In short, there is no cap to cut parts and cost, because mostly the board can work without it.
It slightly depends on which exact 78M05 that is and which manufacturer datasheet you are reading.
Even if the 78M05 is a bit special and is said to work without any bypass caps, it means only when conditions are right. Datasheets say that the device is stable without bypass caps, but it literally means nothing if the environment is uncontrolled.
The datasheets still say the input bypass capacitor is recommended or even mandatory, if there is no other capacitance at all, or if there is a long wiring from regulator to the next capacitor, and that "long" basically is said to be 4 inches, which is not that long.
The datasheets do say the output cap can be omitted, but even that requires that the load has no large changes in current.
Well, the MCU is a changing load. It virtually draws no DC current and if MCU runs on a 8 MHz clock then it draws current in 8 MHz spikes, so obviously even per the datasheet the output cap cannot be omitted in this case.
So fortunately the LDO has output bypass caps. And your LD1117 design should have both input and output caps. A capacitor can be omitted if some other capacitors are nearby and can be shared.
So this DesignSpark board is just copying a design that has bare minimum of components for making it work.
But please note that the design is rather dangerous in many ways. If you provide it with external 7V supply and let the regulator provide 5V to the MCU, please note that the board must not be connected with PC through the USB connector.
The board will feed supply current into PC via USB, the diode is drawn the wrong way. If the PC is turned off, it tries to force feed 5V supply into PC, and it might fry a fuse or something else in the PC.

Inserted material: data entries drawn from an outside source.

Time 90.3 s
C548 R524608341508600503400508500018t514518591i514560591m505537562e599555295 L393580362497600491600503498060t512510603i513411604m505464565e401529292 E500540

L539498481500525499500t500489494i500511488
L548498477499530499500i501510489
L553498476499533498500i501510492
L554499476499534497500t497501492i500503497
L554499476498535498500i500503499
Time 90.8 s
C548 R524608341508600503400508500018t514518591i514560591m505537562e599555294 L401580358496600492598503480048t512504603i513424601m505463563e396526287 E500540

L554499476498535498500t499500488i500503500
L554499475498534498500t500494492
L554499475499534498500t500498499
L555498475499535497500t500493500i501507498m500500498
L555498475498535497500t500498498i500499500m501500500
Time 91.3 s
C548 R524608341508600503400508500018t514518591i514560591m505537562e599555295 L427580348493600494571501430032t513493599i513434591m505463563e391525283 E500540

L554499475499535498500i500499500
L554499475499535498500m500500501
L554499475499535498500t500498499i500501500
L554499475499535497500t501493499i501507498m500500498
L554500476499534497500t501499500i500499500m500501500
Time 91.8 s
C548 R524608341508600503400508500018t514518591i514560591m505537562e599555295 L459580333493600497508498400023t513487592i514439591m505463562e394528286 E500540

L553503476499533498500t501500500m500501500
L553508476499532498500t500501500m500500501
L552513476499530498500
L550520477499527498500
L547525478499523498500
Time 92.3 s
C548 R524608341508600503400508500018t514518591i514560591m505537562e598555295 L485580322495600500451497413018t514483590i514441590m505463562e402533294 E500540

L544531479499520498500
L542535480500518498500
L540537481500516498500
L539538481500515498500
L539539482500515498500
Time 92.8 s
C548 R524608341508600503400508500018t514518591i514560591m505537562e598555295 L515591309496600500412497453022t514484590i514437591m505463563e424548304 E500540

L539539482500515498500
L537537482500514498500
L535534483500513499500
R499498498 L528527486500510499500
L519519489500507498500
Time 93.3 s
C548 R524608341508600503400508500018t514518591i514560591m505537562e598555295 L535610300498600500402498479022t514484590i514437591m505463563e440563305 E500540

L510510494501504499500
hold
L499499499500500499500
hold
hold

Same thing with the 5V MCU communicating with 3.3V USB data lines protected only by zeners and series resistors. That is living dangerously, one slight mishap and you risk shorting 5V to USB data pins.
But such are hobbyist circuits, bad designs become popular and copied around with no criticism, and users have no clue how careful they should be with a design. I mean, same carefulness should be used if you found an USB stick from a parking lot, you must consider if you trust it so much you will plug it into your PC.